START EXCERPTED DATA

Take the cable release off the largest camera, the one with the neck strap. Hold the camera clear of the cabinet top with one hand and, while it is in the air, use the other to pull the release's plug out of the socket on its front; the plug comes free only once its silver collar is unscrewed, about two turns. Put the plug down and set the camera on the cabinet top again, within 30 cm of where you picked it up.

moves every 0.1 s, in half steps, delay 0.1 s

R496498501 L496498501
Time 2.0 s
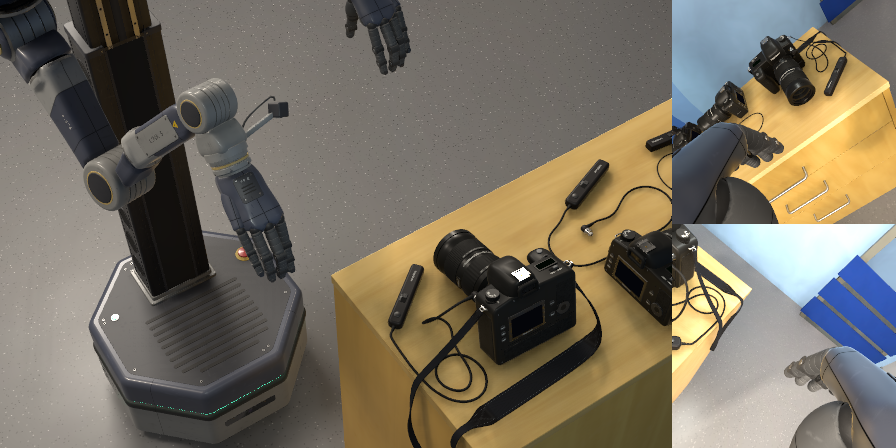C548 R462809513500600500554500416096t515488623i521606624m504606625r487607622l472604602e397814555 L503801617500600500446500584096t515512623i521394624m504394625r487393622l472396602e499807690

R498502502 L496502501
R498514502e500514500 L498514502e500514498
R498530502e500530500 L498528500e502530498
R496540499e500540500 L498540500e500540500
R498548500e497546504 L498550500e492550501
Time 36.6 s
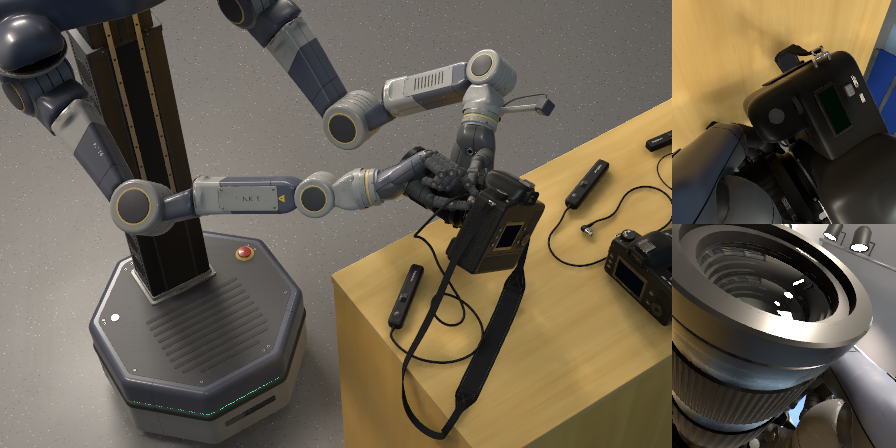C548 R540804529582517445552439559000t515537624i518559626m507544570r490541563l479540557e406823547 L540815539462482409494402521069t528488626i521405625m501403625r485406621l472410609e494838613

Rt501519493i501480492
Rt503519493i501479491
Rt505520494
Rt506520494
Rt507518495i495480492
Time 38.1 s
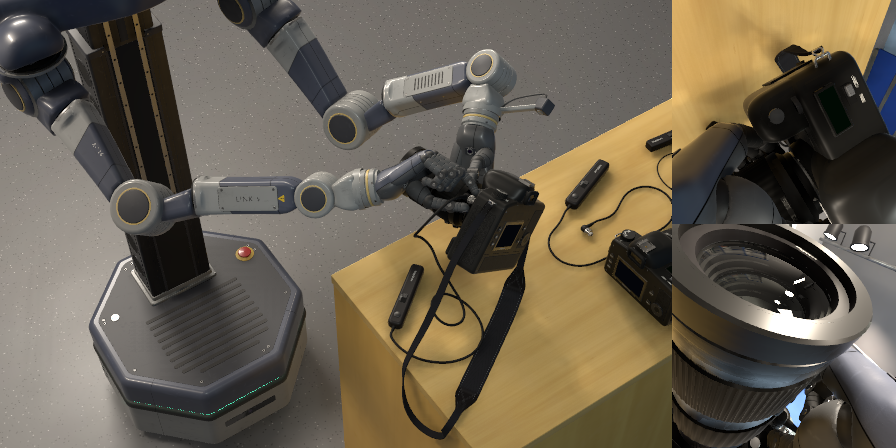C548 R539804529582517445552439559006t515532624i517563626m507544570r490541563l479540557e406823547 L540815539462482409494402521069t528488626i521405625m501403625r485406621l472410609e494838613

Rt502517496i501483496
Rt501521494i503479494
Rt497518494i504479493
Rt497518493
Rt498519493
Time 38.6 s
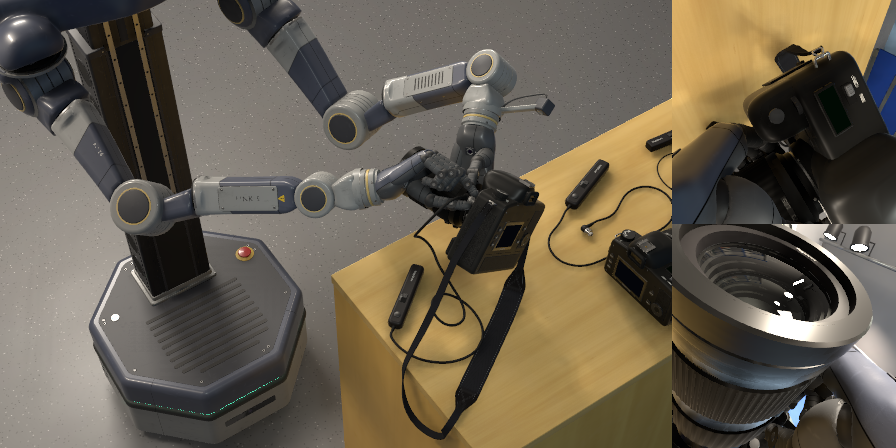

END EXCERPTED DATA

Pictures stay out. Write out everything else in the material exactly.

Take the cable release off the largest camera, the one with the neck strap. Hold the camera clear of the cabinet top with one hand and, while it is in the air, use the other to pull the release's plug out of the socket on its front; the plug comes free only once its silver collar is unscrewed, about two turns. Put the plug down and set the camera on the cabinet top again, within 30 cm of where you picked it up.

moves every 0.1 s, in half steps, delay 0.1 s

R496498501 L496498501
Time 2.0 s
C548 R462809513500600500554500416096t515488623i521606624m504606625r487607622l472604602e397814555 L503801617500600500446500584096t515512623i521394624m504394625r487393622l472396602e499807690

R498502502 L496502501
R498514502e500514500 L498514502e500514498
R498530502e500530500 L498528500e502530498
R496540499e500540500 L498540500e500540500
R498548500e497546504 L498550500e492550501
Time 36.6 s
C548 R540804529582517445552439559000t515537624i518559626m507544570r490541563l479540557e406823547 L540815539462482409494402521069t528488626i521405625m501403625r485406621l472410609e494838613

Rt501519493i501480492
Rt503519493i501479491
Rt505520494
Rt506520494
Rt507518495i495480492
Time 38.1 s
C548 R539804529582517445552439559006t515532624i517563626m507544570r490541563l479540557e406823547 L540815539462482409494402521069t528488626i521405625m501403625r485406621l472410609e494838613

Rt502517496i501483496
Rt501521494i503479494
Rt497518494i504479493
Rt497518493
Rt498519493
Time 38.6 s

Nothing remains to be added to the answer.